I really gave up on the whole labour at this point, and refused to push with any contractions, I was completely exhausted, mind body and spirit.
The trip to the hospital only took about 15 minutes, but it was a nightmare ride, as I could not sit properly, and was kind of leaning over towards my midwife, hanging on for dear life.
Ian had not taken any toll money with him, and was going to race up behind my midwife as she paid, and get her to pay for both, but she sailed through the e-toll, so Ian had to do the ''My wife is in that car, and she's having a baby! Let me through!" Luckily they did, or he was set to drive straight through the barrier.
So we arrived at the hospital, and I was admitted into emergency, where a doctor watched me through a contraction, and he told me that I could keep going if I wanted, or he could "help the baby out"
I shuddered when I heard that, and told him, "No, I want to keep going"
They wanted to hook me up to the fetal monitor, but I refused, as I wanted to retain my freedom of movement, so they monitored Tyler with a doppler instead.
I was extremely dehydrated from the hours of pushing - despite drinking in between every contraction - so i was put onto a saline drip, and the effect was amazing and immediate.

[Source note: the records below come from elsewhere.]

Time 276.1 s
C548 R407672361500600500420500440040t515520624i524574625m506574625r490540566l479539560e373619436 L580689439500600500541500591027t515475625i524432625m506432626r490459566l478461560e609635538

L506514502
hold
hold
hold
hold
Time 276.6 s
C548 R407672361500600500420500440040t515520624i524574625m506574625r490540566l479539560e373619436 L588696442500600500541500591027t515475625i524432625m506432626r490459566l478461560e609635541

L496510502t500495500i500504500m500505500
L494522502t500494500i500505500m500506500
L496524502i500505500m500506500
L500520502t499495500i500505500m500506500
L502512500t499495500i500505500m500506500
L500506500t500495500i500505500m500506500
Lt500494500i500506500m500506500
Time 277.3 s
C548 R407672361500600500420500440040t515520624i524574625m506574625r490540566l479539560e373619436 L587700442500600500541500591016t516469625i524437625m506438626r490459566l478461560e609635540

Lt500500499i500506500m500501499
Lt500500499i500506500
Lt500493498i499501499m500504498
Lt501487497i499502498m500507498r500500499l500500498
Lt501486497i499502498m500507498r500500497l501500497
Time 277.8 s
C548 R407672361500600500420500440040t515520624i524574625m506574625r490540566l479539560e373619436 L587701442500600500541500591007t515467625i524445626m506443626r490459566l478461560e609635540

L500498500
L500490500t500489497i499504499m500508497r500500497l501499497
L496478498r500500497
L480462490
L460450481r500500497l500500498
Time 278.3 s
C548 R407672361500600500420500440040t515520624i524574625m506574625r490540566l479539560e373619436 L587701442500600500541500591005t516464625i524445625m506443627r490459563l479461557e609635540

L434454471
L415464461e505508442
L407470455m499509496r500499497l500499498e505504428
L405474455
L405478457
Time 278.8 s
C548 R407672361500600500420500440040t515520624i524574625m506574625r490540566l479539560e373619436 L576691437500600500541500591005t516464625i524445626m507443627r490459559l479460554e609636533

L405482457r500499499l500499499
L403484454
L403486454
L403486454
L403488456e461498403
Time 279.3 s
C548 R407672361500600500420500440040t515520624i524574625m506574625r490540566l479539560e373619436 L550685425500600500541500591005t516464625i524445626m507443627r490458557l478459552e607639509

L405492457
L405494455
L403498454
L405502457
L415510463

I felt a huge surge of energy, and felt ready for anything, and just knew I could push this baby out.
They added some syntocin to the drip, and my contractions picked right up again.

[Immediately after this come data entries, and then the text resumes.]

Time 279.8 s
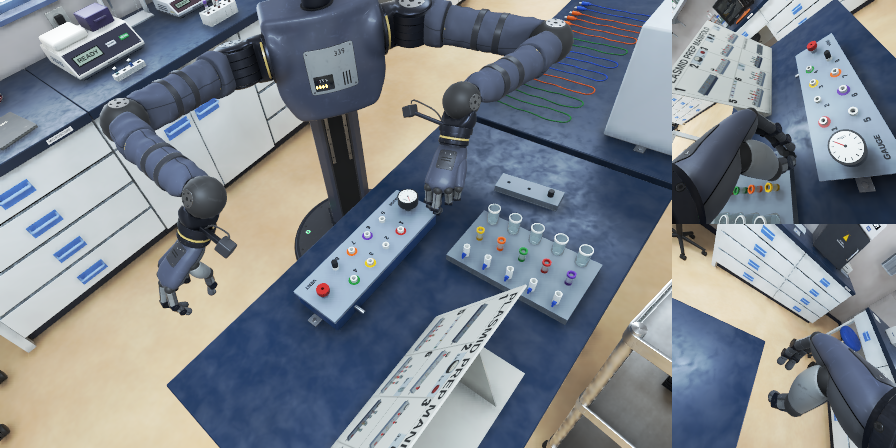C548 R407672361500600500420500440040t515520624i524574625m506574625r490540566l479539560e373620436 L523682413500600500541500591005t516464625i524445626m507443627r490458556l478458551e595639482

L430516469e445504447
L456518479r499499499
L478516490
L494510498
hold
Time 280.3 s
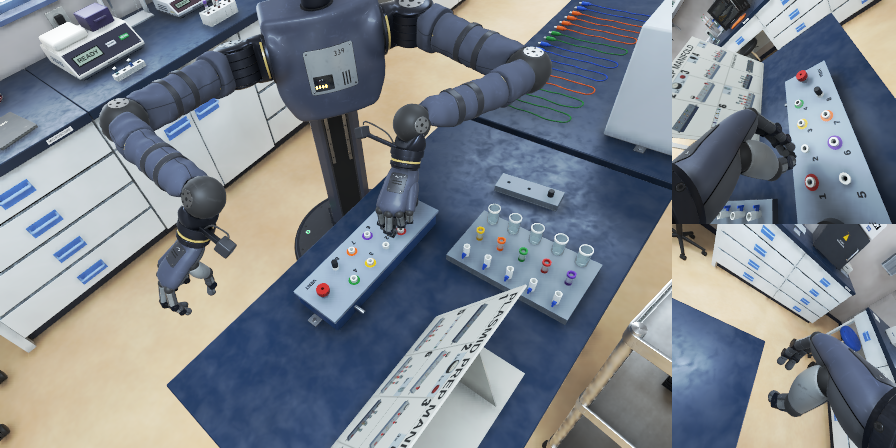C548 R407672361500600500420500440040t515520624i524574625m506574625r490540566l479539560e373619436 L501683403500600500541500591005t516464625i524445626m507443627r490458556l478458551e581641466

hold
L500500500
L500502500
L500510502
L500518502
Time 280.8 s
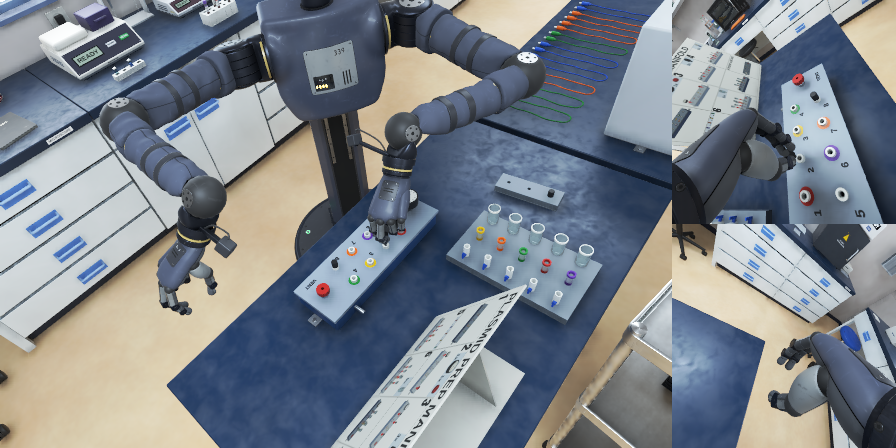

Tyler was born not too long after this, and I was able to watch his birth in a mirror on the floor, as I was standing, leaning over the bed.
I remember the intense feeling of his head emerging, and the burning and stretching, and the wonderful sense of relief as his head slipped out.
He was just looking at my midwife, very calm, and then with the next push, out he came.
I knew i had torn, as there was a sudden spurt of bright blood, but no pain.
Tyler was handed to me, and immediately pooed all over my hands, a sticky black mess. His cord was alittle short, so we put him as close to my breast as we could until his cord stopped pulsing and turned white, then it was cut, and he went to my breast, and had a little suck and a nuzzle.
After such an exhausting experience, i simply did not want to know about pushing the placenta out, I was actually afraid of pushing by this stage, and ended up coughing my placenta out.
I was stitched up, i had a shower, and then we packed up and off home we went, after having to sign self discharge forms, and all collapsed into bed at home for a well earned sleep.

EDITED TO ADD - I have since had a successful HB, with a 4 hour labour, and intend to freebirth my next baby, as I believe that the well meaning intervention of my midwife (who I love dearly) actually disturbed my natural birthing process to such a degree that I ended up transferring to hospital...I did not know any better at the time, now I do, and I will take back my power, and listen to my body.
post #2 of 2
What an amazing experience. It is so wonderful to hear that you went on to have a homebirth with your second after you were so close with your first.
I couldn't even think about homebirth with my son, I had too many fears and irrational worries. I did have a natural and unmedicated birth at the hospital, though, and now that I understand so much more about the mental side of childbirth, I feel so much more capable to choose anything I want next time around.
It's amazing what a difference a little hydration made for your delivery.

Thanks so much for sharing your story!